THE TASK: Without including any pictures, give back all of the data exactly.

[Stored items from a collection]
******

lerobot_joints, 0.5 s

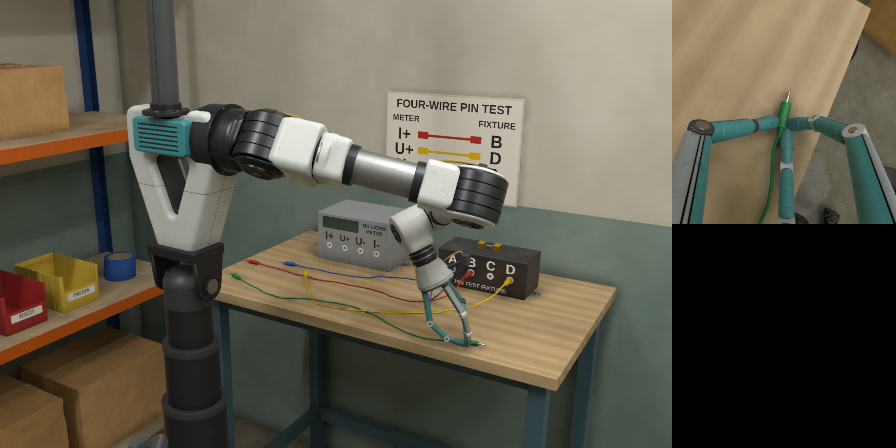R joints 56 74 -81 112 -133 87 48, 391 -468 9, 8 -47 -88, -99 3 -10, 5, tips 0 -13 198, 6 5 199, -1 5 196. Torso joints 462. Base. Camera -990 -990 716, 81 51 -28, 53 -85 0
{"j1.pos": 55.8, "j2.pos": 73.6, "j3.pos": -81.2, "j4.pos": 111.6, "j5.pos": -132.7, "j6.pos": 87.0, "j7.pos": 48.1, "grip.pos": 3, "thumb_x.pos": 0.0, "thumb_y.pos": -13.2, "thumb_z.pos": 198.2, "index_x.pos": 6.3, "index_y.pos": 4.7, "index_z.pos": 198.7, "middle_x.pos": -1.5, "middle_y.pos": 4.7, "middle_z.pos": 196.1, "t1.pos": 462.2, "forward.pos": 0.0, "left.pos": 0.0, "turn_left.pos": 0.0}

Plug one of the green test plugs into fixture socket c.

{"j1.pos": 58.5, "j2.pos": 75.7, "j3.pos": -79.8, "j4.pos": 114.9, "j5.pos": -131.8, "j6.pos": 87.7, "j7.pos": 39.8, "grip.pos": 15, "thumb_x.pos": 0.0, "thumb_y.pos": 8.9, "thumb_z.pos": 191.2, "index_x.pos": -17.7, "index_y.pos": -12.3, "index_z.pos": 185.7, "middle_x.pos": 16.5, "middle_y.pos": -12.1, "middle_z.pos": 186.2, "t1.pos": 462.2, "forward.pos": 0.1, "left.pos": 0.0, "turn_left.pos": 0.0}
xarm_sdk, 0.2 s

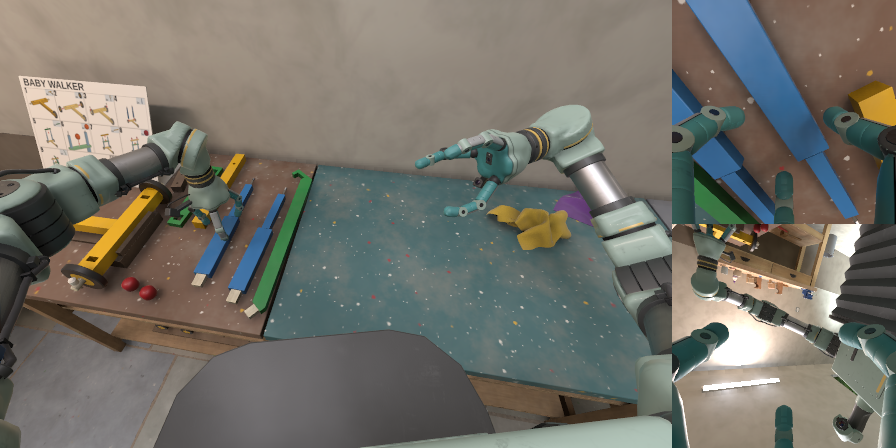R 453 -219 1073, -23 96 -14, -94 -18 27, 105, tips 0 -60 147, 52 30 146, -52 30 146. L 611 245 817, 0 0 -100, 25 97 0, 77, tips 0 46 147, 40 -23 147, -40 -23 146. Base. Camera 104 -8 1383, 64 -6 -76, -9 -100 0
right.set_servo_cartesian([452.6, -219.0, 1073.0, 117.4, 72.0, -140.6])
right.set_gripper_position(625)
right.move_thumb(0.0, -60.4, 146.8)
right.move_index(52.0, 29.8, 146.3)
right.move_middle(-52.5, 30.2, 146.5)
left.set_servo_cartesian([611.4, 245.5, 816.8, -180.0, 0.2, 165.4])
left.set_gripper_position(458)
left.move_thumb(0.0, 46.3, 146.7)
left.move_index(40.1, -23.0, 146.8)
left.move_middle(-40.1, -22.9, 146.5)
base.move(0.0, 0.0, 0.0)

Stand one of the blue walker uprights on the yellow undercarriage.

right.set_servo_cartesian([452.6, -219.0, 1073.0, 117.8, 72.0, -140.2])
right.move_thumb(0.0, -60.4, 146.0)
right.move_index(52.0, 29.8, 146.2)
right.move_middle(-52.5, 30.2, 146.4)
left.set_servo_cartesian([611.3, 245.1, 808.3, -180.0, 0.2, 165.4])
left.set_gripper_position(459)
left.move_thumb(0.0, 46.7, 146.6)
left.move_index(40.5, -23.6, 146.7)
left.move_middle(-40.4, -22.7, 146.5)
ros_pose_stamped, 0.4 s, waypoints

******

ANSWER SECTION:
lerobot_joints, 0.5 s

R joints 56 74 -81 112 -133 87 48, 391 -468 9, 8 -47 -88, -99 3 -10, 5, tips 0 -13 198, 6 5 199, -1 5 196. Torso joints 462. Base. Camera -990 -990 716, 81 51 -28, 53 -85 0
{"j1.pos": 55.8, "j2.pos": 73.6, "j3.pos": -81.2, "j4.pos": 111.6, "j5.pos": -132.7, "j6.pos": 87.0, "j7.pos": 48.1, "grip.pos": 3, "thumb_x.pos": 0.0, "thumb_y.pos": -13.2, "thumb_z.pos": 198.2, "index_x.pos": 6.3, "index_y.pos": 4.7, "index_z.pos": 198.7, "middle_x.pos": -1.5, "middle_y.pos": 4.7, "middle_z.pos": 196.1, "t1.pos": 462.2, "forward.pos": 0.0, "left.pos": 0.0, "turn_left.pos": 0.0}

Plug one of the green test plugs into fixture socket c.

{"j1.pos": 58.5, "j2.pos": 75.7, "j3.pos": -79.8, "j4.pos": 114.9, "j5.pos": -131.8, "j6.pos": 87.7, "j7.pos": 39.8, "grip.pos": 15, "thumb_x.pos": 0.0, "thumb_y.pos": 8.9, "thumb_z.pos": 191.2, "index_x.pos": -17.7, "index_y.pos": -12.3, "index_z.pos": 185.7, "middle_x.pos": 16.5, "middle_y.pos": -12.1, "middle_z.pos": 186.2, "t1.pos": 462.2, "forward.pos": 0.1, "left.pos": 0.0, "turn_left.pos": 0.0}
xarm_sdk, 0.2 s

R 453 -219 1073, -23 96 -14, -94 -18 27, 105, tips 0 -60 147, 52 30 146, -52 30 146. L 611 245 817, 0 0 -100, 25 97 0, 77, tips 0 46 147, 40 -23 147, -40 -23 146. Base. Camera 104 -8 1383, 64 -6 -76, -9 -100 0
right.set_servo_cartesian([452.6, -219.0, 1073.0, 117.4, 72.0, -140.6])
right.set_gripper_position(625)
right.move_thumb(0.0, -60.4, 146.8)
right.move_index(52.0, 29.8, 146.3)
right.move_middle(-52.5, 30.2, 146.5)
left.set_servo_cartesian([611.4, 245.5, 816.8, -180.0, 0.2, 165.4])
left.set_gripper_position(458)
left.move_thumb(0.0, 46.3, 146.7)
left.move_index(40.1, -23.0, 146.8)
left.move_middle(-40.1, -22.9, 146.5)
base.move(0.0, 0.0, 0.0)

Stand one of the blue walker uprights on the yellow undercarriage.

right.set_servo_cartesian([452.6, -219.0, 1073.0, 117.8, 72.0, -140.2])
right.move_thumb(0.0, -60.4, 146.0)
right.move_index(52.0, 29.8, 146.2)
right.move_middle(-52.5, 30.2, 146.4)
left.set_servo_cartesian([611.3, 245.1, 808.3, -180.0, 0.2, 165.4])
left.set_gripper_position(459)
left.move_thumb(0.0, 46.7, 146.6)
left.move_index(40.5, -23.6, 146.7)
left.move_middle(-40.4, -22.7, 146.5)
ros_pose_stamped, 0.4 s, waypoints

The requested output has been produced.